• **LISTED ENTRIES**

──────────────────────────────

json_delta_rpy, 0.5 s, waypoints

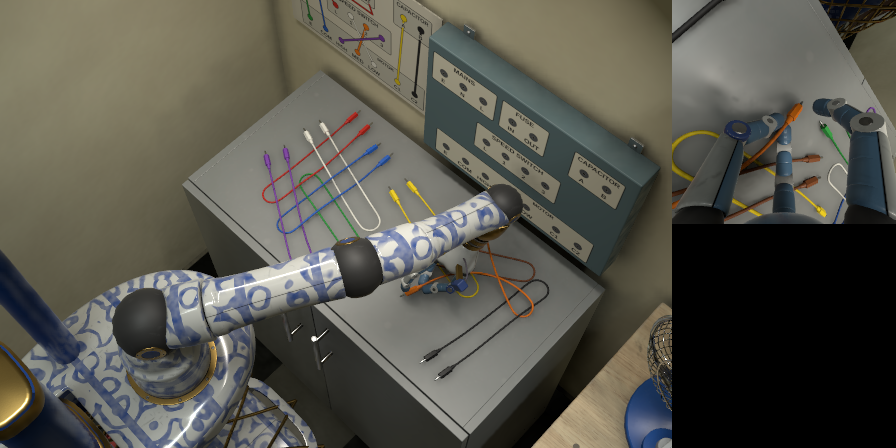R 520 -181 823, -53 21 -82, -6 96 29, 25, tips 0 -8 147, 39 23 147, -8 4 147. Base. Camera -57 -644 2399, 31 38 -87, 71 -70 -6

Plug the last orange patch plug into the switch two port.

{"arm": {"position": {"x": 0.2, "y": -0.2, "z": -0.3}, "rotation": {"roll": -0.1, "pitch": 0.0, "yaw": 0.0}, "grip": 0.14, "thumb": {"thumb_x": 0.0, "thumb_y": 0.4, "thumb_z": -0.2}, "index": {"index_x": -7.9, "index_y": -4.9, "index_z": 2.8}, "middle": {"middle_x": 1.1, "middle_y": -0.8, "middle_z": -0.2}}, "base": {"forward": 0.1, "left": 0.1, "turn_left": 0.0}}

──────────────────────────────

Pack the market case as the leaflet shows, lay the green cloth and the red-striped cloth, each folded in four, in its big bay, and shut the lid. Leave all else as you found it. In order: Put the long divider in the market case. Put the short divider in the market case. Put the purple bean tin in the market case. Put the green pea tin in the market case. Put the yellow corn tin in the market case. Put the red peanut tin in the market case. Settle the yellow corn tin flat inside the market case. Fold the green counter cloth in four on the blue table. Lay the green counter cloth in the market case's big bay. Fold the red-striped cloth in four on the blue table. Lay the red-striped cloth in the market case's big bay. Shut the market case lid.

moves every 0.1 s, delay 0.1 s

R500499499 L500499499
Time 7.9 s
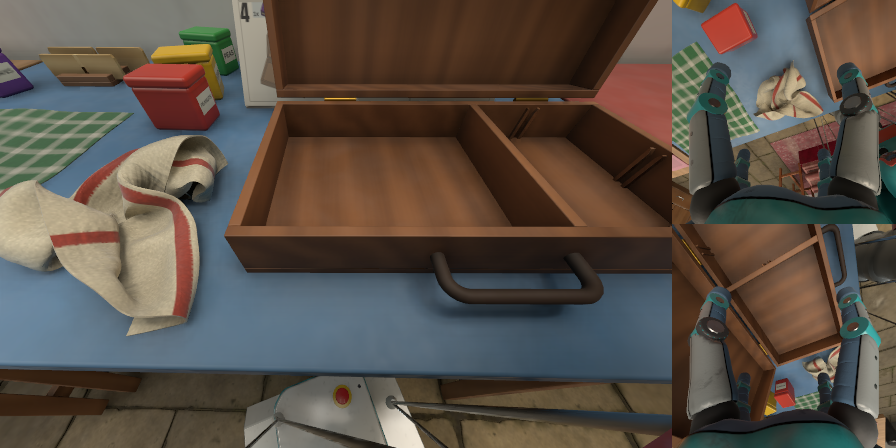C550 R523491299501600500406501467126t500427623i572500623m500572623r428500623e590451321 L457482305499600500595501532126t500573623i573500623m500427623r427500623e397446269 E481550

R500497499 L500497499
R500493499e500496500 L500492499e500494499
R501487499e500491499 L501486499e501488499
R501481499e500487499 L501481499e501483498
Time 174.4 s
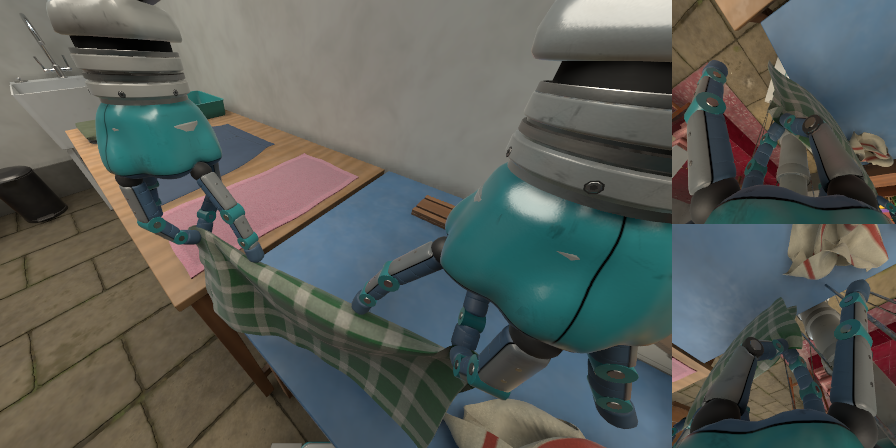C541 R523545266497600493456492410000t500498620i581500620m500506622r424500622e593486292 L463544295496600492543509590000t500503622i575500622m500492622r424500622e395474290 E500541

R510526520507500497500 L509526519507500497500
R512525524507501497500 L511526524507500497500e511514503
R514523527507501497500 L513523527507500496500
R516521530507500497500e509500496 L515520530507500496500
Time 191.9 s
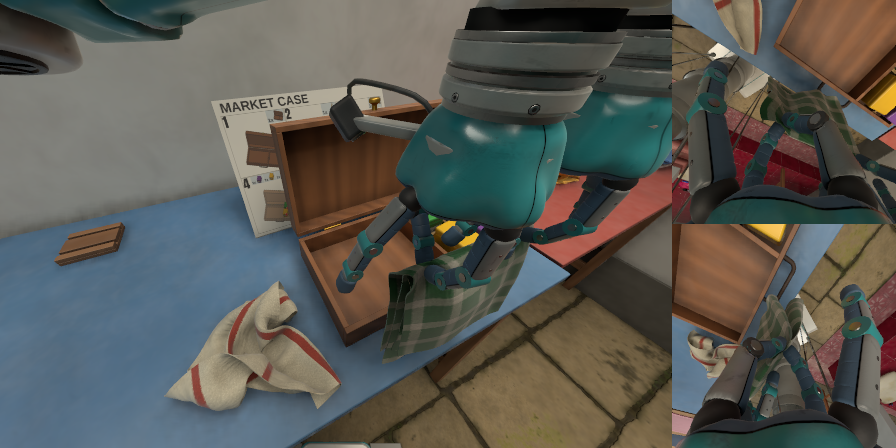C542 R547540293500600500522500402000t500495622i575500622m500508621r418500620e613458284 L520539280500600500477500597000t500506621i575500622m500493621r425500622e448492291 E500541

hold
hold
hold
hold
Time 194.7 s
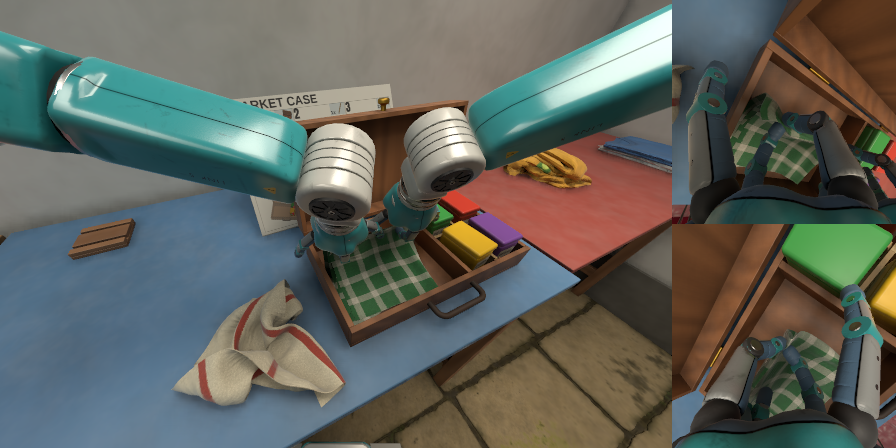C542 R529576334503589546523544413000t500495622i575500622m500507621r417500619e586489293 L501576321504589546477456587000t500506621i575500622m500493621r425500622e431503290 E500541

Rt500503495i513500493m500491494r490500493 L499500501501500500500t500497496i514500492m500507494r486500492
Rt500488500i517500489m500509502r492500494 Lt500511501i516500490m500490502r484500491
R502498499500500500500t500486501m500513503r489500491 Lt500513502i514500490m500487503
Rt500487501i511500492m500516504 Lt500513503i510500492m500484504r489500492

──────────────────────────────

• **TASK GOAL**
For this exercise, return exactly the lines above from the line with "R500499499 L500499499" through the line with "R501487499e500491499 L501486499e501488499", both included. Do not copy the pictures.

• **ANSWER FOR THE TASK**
R500499499 L500499499
Time 7.9 s
C550 R523491299501600500406501467126t500427623i572500623m500572623r428500623e590451321 L457482305499600500595501532126t500573623i573500623m500427623r427500623e397446269 E481550

R500497499 L500497499
R500493499e500496500 L500492499e500494499
R501487499e500491499 L501486499e501488499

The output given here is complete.